Merge pull request #163 from stan-dev/feature/reduce-sum-edits

wds15 · web-flow · commit 6a26ec92edac · 2020-04-08T00:29:14.000+02:00
Reworded user's guide introduction to reduce_sum and lowered grainsize expections
diff --git a/src/functions-reference/higher-order_functions.Rmd b/src/functions-reference/higher-order_functions.Rmd
@@ -135,7 +135,7 @@ package MINPACK-1 [@minpack:1980].
 
 The Jacobian of the solution with respect to auxiliary parameters is
 computed using the implicit function theorem. Intermediate Jacobians
-(of the the algebraic function's output with respect to the unknowns y
+(of the algebraic function's output with respect to the unknowns y
 and with respect to the auxiliary parameters theta) are computed using
 Stan's automatic differentiation.
 
@@ -410,19 +410,19 @@ exactly.
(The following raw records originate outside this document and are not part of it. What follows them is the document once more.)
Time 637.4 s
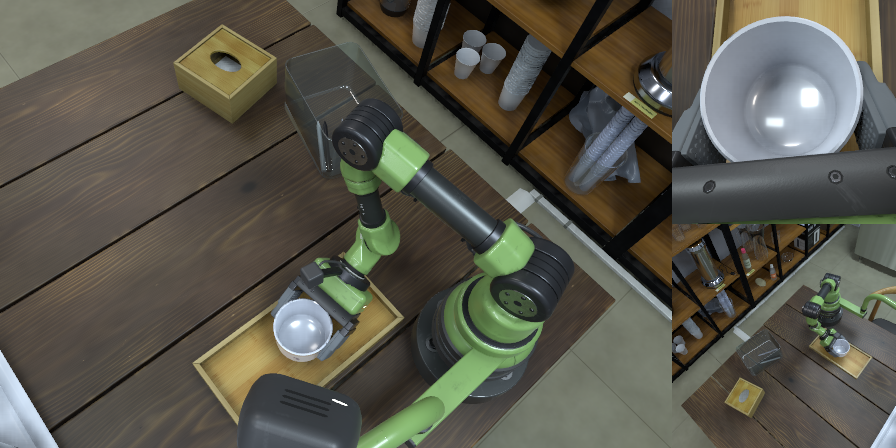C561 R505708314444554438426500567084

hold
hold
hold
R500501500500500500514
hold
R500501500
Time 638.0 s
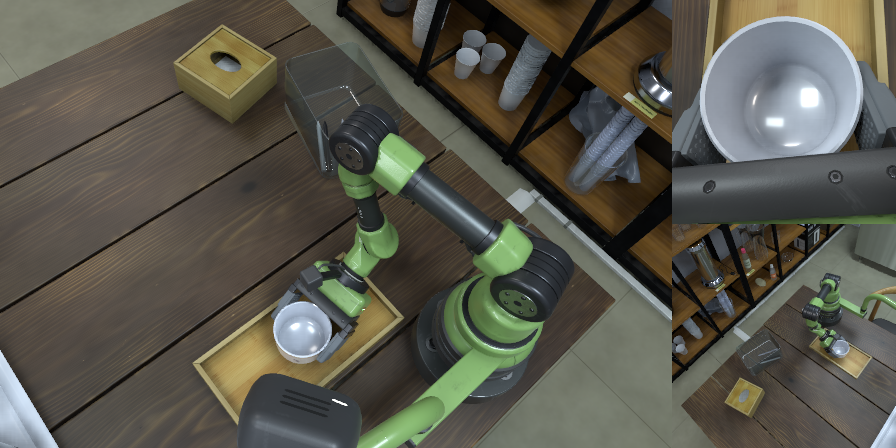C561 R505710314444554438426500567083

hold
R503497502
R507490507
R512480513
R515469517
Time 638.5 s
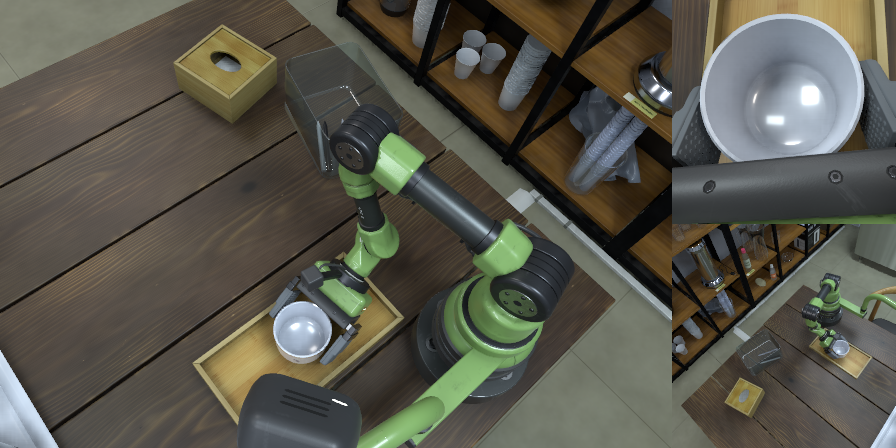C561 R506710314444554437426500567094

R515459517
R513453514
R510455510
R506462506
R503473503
This implies that the order of summation determines the exact
 numerical result. For this reason, the higher-order reduce function is
 available in two variants:
 
-* `reduce_sum`: Compute partial sums automatically. This usually
- results in good performance without further tuning.
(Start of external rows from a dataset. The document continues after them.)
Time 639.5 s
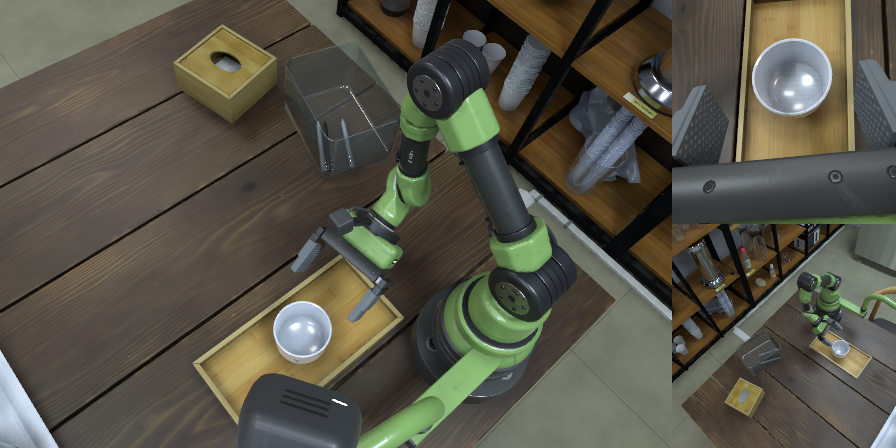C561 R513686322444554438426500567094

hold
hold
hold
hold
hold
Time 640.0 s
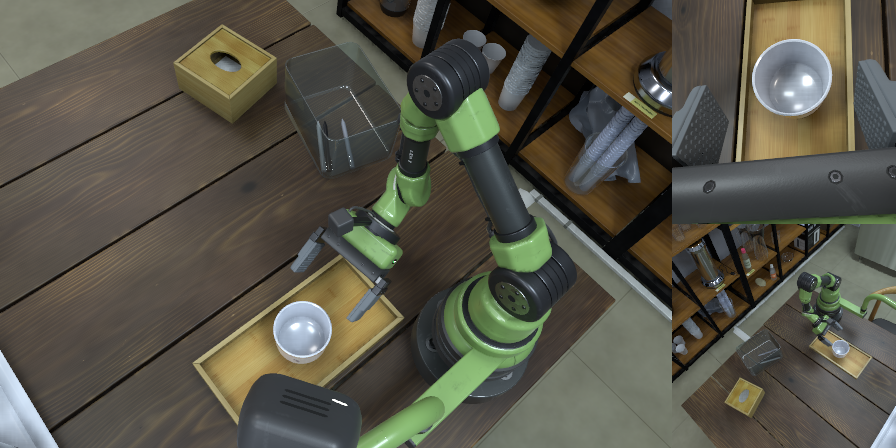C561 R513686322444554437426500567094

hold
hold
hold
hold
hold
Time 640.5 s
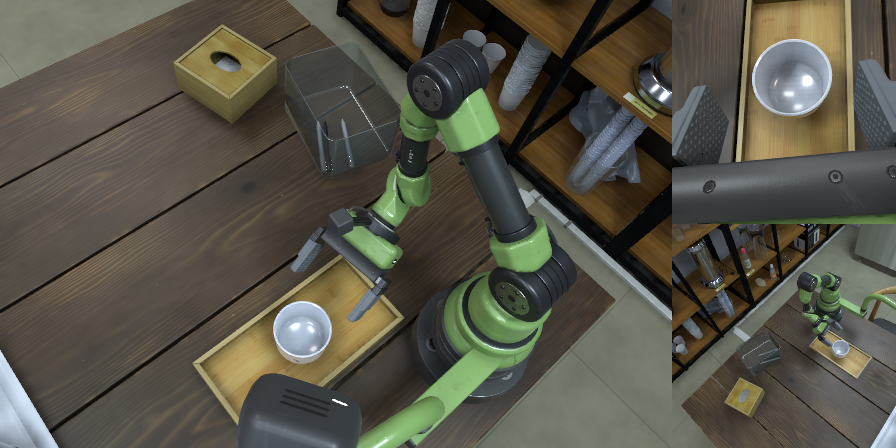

-* `reduce_sum_static`: For the same input, always create the same call
-graph. This results in stable numerical evaluation. This version
-requires setting a tuning parameter which controls the maximal size of
-partial sums formed.
+* `reduce_sum`: Automatically choose partial sums partitioning based on a dynamic
+ scheduling algorithm.
+* `reduce_sum_static`: Compute the same sum as `reduce_sum`, but partition
+ the input in the same way for given data set (in `reduce_sum` this partitioning
+ might change depending on computer load). This should result in stable
+ numerical evaluations.
 
 ### Specifying the Reduce-sum Function
 
 The higher-order reduce function takes a partial sum function `f`, an array argument `x`
 (with one array element for each term in the sum), a recommended
 `grainsize`, and a set of shared arguments. This representation allows
-to parallelize the resultant sum.
+parallelization of the resultant sum.
 
 <!-- real; reduce_sum; (F f, T[] x, int grainsize, T1 s1, T2 s2, ...); -->
 \index{{\tt \bfseries reduce\_sum }!{\tt (F f, T[] x, int grainsize, T1 s1, T2 s2, ...): real}|hyperpage}
@@ -437,16 +437,14 @@ partial sums. `s1, s2, ...` are shared between all terms in the sum.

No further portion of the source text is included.